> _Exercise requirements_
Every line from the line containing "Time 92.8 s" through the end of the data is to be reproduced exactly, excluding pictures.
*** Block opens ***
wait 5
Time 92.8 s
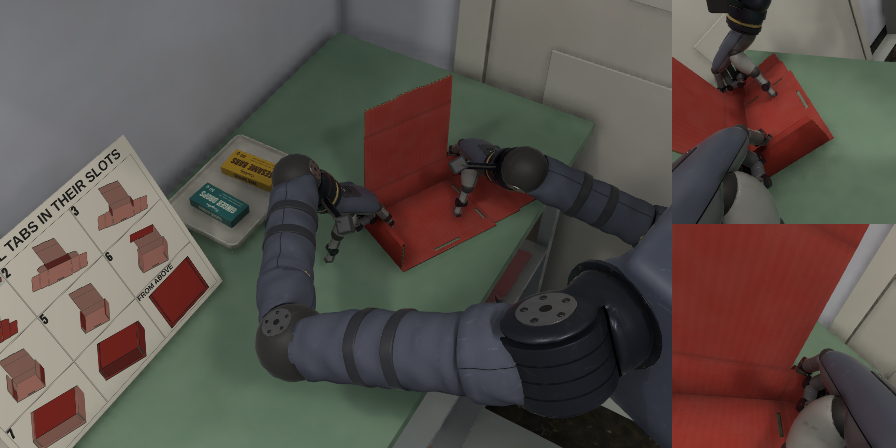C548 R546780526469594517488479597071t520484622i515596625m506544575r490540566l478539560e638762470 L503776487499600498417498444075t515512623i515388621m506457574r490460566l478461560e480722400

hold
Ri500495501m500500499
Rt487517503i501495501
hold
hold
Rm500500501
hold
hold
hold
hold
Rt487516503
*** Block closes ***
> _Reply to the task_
Time 92.8 s
C548 R546780526469594517488479597071t520484622i515596625m506544575r490540566l478539560e638762470 L503776487499600498417498444075t515512623i515388621m506457574r490460566l478461560e480722400

hold
Ri500495501m500500499
Rt487517503i501495501
hold
hold
Rm500500501
hold
hold
hold
hold
Rt487516503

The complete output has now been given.